Tuesday, February 1, 2011

Crushed - Forever

“If you want a picture of the future, imagine a boot stamping on the human face – forever.” George Orwell, Nineteen Eighty-Four

Wow! Thanks for the input George. Could you please pass the Prozac?

As crazy as Orwell’s statement sounds, I often feel myself leaning in the same direction. Unless your head is buried in the sand or you’re the type that always wears rainbow suspenders with buttons on them and dots your i’s with smiley faces you probably have moments when you feel this way too.

A quick scan of the news makes it look like the boot is stamping harder and harder on the human face.

Egypt and Tunisia are in chaos because of their governments.

Before these two nations, it was Greece.

After current flare-ups die down, another country will find itself hosting the latest round of mandatory curfews, looting and even bloodshed.

I remember driving with my Romanian friend George to visit The People’s Palace after spending a week in his country. While talking to George on the way I learned that the people of Romania weren’t too fired up about The People’s Palace. While American tourists/missionaries like myself saw grand rooms with golden walls, George and his countrymen saw money that could have been better spent preventing massive flood damage that recently destroyed many mud brick homes not too far from the sprawling palace. While we saw the world’s second largest building, George saw a structure that was built at the expense of the lives of friends, family and countrymen – men who took the job only to randomly disappear or turn up dead.

George knew first hand about the impression of the tyrannical boot on the human face.

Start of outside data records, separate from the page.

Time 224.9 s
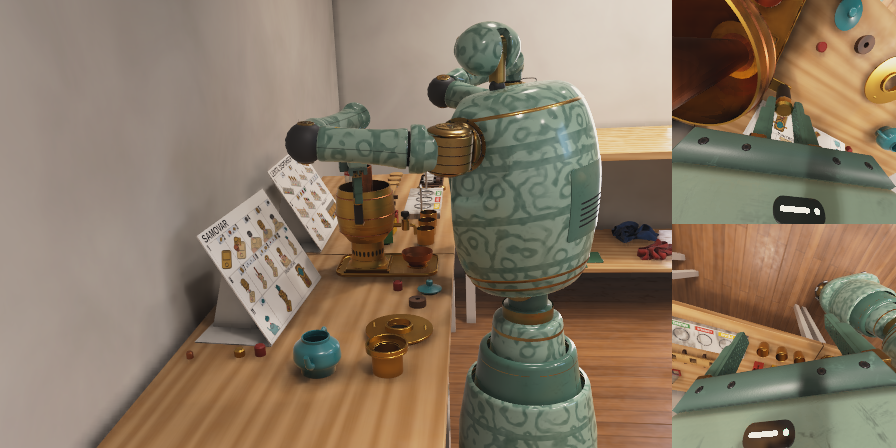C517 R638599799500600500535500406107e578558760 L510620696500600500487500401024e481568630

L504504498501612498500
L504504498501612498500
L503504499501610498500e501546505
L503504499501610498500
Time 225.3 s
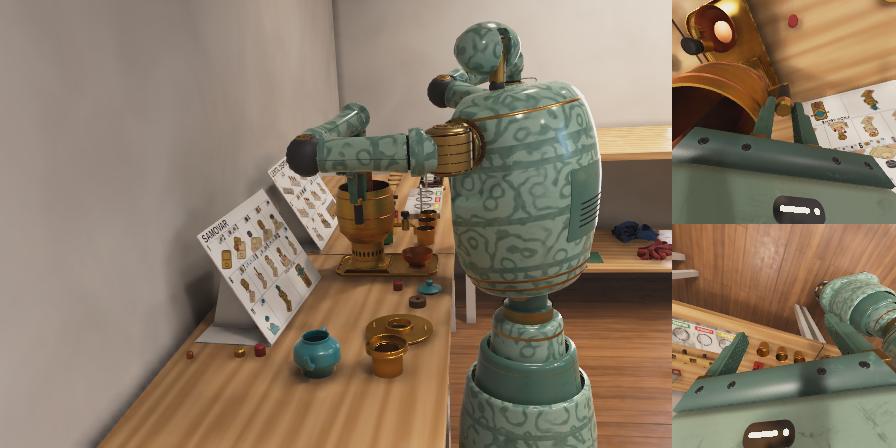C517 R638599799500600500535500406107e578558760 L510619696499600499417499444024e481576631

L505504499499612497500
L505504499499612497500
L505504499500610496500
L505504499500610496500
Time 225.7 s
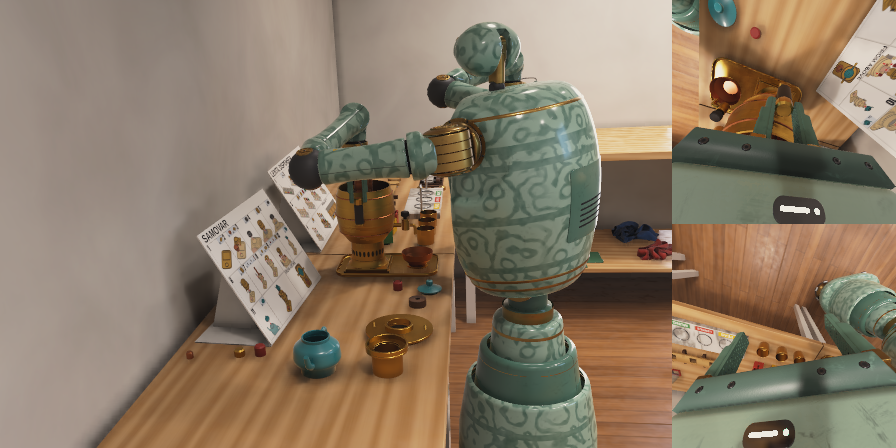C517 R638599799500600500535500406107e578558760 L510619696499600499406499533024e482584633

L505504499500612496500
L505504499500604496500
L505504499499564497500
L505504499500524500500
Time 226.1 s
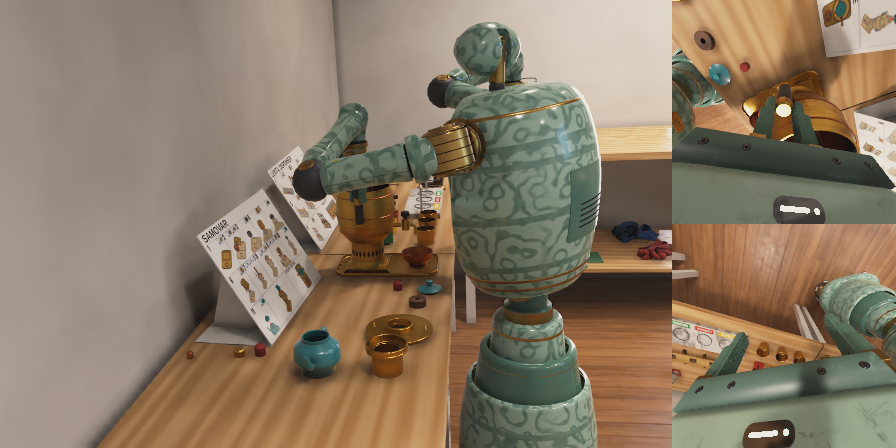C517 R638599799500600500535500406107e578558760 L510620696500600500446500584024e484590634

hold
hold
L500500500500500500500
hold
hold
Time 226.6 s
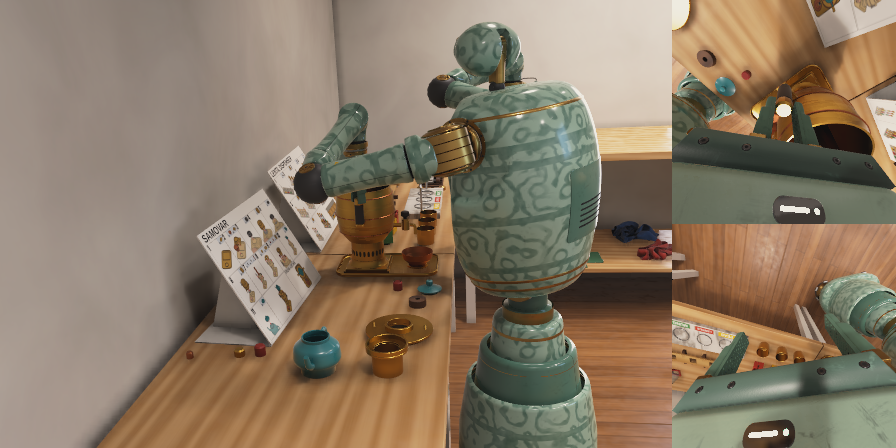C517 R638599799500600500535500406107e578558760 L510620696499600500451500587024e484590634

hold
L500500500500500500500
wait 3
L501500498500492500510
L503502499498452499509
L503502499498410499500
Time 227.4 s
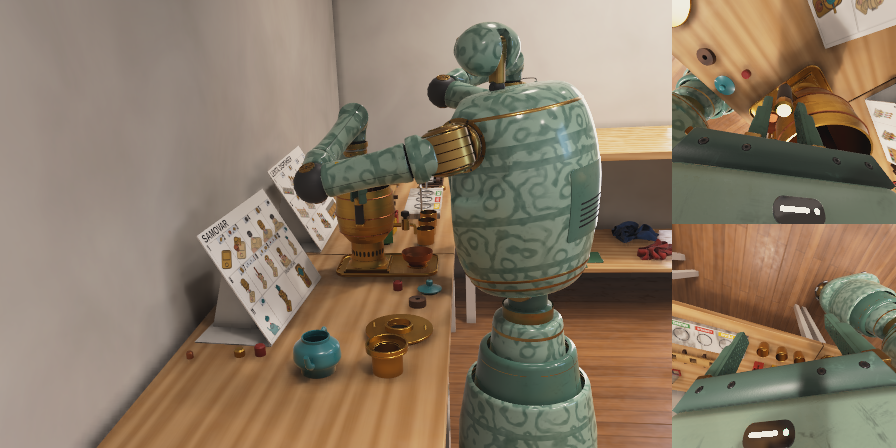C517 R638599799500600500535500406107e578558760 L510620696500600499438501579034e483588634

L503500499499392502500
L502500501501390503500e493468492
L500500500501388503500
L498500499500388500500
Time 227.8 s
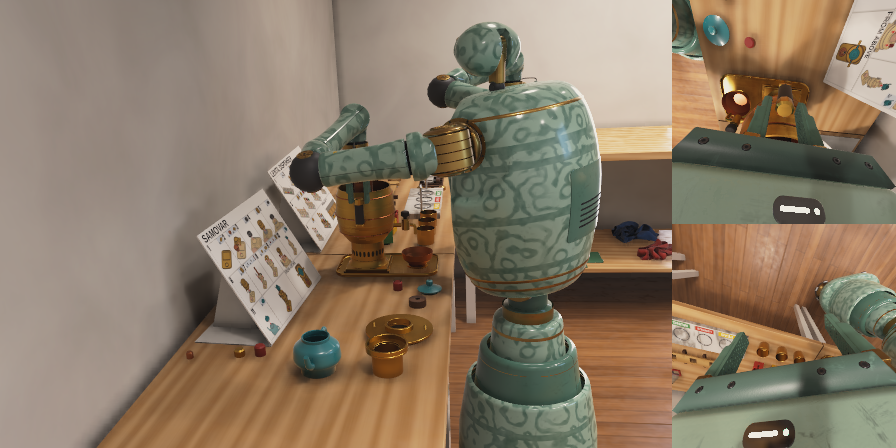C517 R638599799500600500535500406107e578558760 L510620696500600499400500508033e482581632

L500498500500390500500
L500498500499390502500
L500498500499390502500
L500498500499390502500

So did the pastor I met in Uganda.

He was thrown in jail and threatened with execution after four kids in his village repented and believed in the gospel only to die in a freak drowning accident a short time later. He felt the boot’s impression when his wife and children were hunted down and his home faced certain destruction. But he knew that this impression was not forever.

Upon further review, I find Orwell’s view to be wrong on two accounts.

First, it isn’t bleak enough. If every leader in the world suddenly picked up a copy of the Bill of Rights and changed the way they governed, there would still be a boot pressing on our heads. That’s because our problem isn’t a political one – it’s spiritual. As evil as Idi Amin and Nicolae Ceausescu were, they are no match for our real enemy, the god of this world who has “blinded the minds of the unbelievers, to keep them from seeing the light of the gospel of the glory of Christ, who is the image of God” (2 Corinthians 4:4).

Also, Orwell’s assessment neglects the promise of scripture about another foot stomping down on a head. We see this promise made in the Garden of Eden, perhaps mankind’s darkest hour and worst defeat at the hands of a brutal dictator. God tells Satan, “I will put enmity between you and the woman, and between your offspring and her offspring; he shall bruise your head, and you shall bruise his heel” (Genesis 3:15).

Instead of a future of some dictator’s tyrannical boot gradually stomping more and more of our heads, believers look forward to a more hope-filled stomping. Part of this promise has already come to pass when Jesus died on the cross and Paul writes that “He disarmed the rulers and authorities and put them to open shame, by triumphing over them in him” (Colossians 2:15). The finale comes from a vision John has of the future where “the devil who had deceived them was thrown into the lake of fire and sulfur where the beast and the false prophet were, and they will be tormented day and night forever and ever” (Revelation 20:10).

So even if all the world’s leaders got their act together and removed their collective boots from the face of humanity I’d still sit with a faithful wife who is wondering how to care for her ailing husband and I’d still mourn with a friend who tells me about a young teenage friend who died after suffering for six months from a terrible disease.

And that’s why my ultimate hope is in the gospel instead of politics. Politics gives empty slogans while the gospel offers real hope and change. The kind where our loving and compassionate King will “wipe away every tear from their eyes, and death shall be no more, neither shall there be mourning, nor crying, nor pain anymore, for the former things have passed away” (Revelation 21:4).

Thank God that the heel of Jesus Christ will one day finally crush the head of Satan – forever.